Lo que parecería una paradoja, más que una provocación, es una cuestión central en un libro – de Carl Rhodes, “El capitalismo ‘woke’. Cómo la moral corporativa amenaza la democracia” – de extrema relevancia, y tal vez incluso un precursor en lo que respecta al debate italiano y europeo. (Carl Rhodes: Capitalismo woke. Come la moralità aziendale minaccia la democrazia, Fazi, 2023)

Se dedica a un fenómeno típicamente norteamericano, que todavía no parece haber afectado significativamente al Viejo Continente: la capacidad de las empresas para apoyar causas progresistas como el medio ambiente, el movimiento LGBT, el antirracismo, los derechos de las mujeres y similares.

En poco más de 300 páginas, el libro desarrolla la temática en 13 capítulos, legibles casi independientemente del resto; el primero de ellos plantea el tema en términos generales, y cada uno de los siguientes lo precisa y enriquece a partir de ejemplos concretos

El elemento de referencia central es el término “woke” del que el autor proporciona una ilustración esencial y completa: como se describe en el tercer capítulo (Los inversores y el estar despierto), la palabra (que literalmente significa “despierto” o por extensión semántica “consciente”) en su sentido político deriva su significado de un discurso de Martin Luther King y del entorno del movimiento por los derechos de los negros en EEUU, que se hizo famoso gracias a la cantante de soul Erykah Nadu en 2008, hasta llegar al Black Lives Matter, el movimiento que lo consagró en 2013 como palabra clave del progresismo contemporáneo.

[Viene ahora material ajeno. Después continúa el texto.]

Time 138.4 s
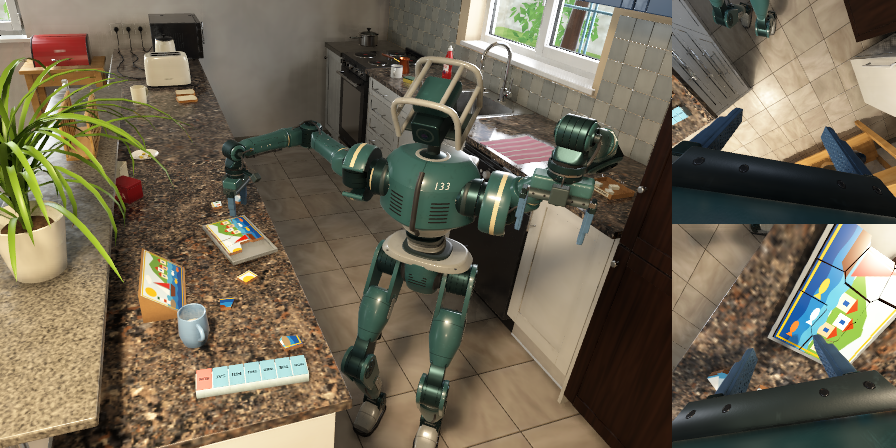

El término “woke”, que nació con una fuerte connotación social radical (antirracismo pero también anticapitalismo, antiimperialismo, etc.) posteriormente tuvo un cambio semántico para designar una atención un tanto hipócrita y ostentosa a causas progresistas de moda como el racismo, el cambio climático, la igualdad de la mujer y similares.

Al final, la palabra ha sido utilizada más por sus detractores que por sus partidarios, en un sentido casi completamente distinto, lo que ha desembocado en una batalla cultural por la “corrección política”.

El tema central del libro se refiere al hecho que numerosas empresas estadounidenses han abrazado estos temas y son activas en este aspecto proporcionando una colorida galería de ejemplos: desde el ultramillonario de BlackRock que arremete contra la injusticia en las redes sociales, al anuncio de Nike contra el racismo; desde Gillette (empresa de hojas de afeitar) que condena la “masculinidad tóxica”, hasta el apoyo de muchas empresas al referéndum australiano sobre el matrimonio entre personas del mismo sexo.

Estos no son ejemplos aislados: “entre las empresas, especialmente las globales, hay una tendencia significativa y observable a favor del despertarse” hasta el punto que “según el New York Times, el capitalismo ‘woke’ ha sido el leitmotiv de Davos 2020”.

Obviamente, tal activismo empresarial responde a una actitud hacia los problemas que preocupan a la ciudadanía: generalmente benevolente con el mundo progresista y con un rechazo violento al pensamiento conservador.

Según muchos comentaristas de la derecha cultural, las empresas han sido víctimas de una agenda progresista que socava el capitalismo: “las grandes empresas se han convertido en el principal guardián cultural de la izquierda”; “La izquierda cultural se ha apoderado de las burocracias corporativas estadounidenses” (dos comentaristas citados en las pp. 15-16, por supuesto antes del genocidio israelí en Gaza).

Además de su aversión por la propia esencia de esta agenda, se atisba el argumento de que los ejecutivos de las empresas no tienen derecho a hacer valer un punto de vista utilizando la influencia económica que pueden ejercer, que deberían limitarse a hacer su trabajo sin desbordarse hacia la política. Este argumento no carece de persuasión, aunque hay que decir, de paso, que esta postura muestra un buen grado de hipocresía: no parece que haya habido muchas protestas desde el lado político cuando industriales reaccionarios como los hermanos Koch han apoyado y regado de dinero a diversas realidades conservadoras religiosas o antiecologistas pertenecientes al Partido Republicano.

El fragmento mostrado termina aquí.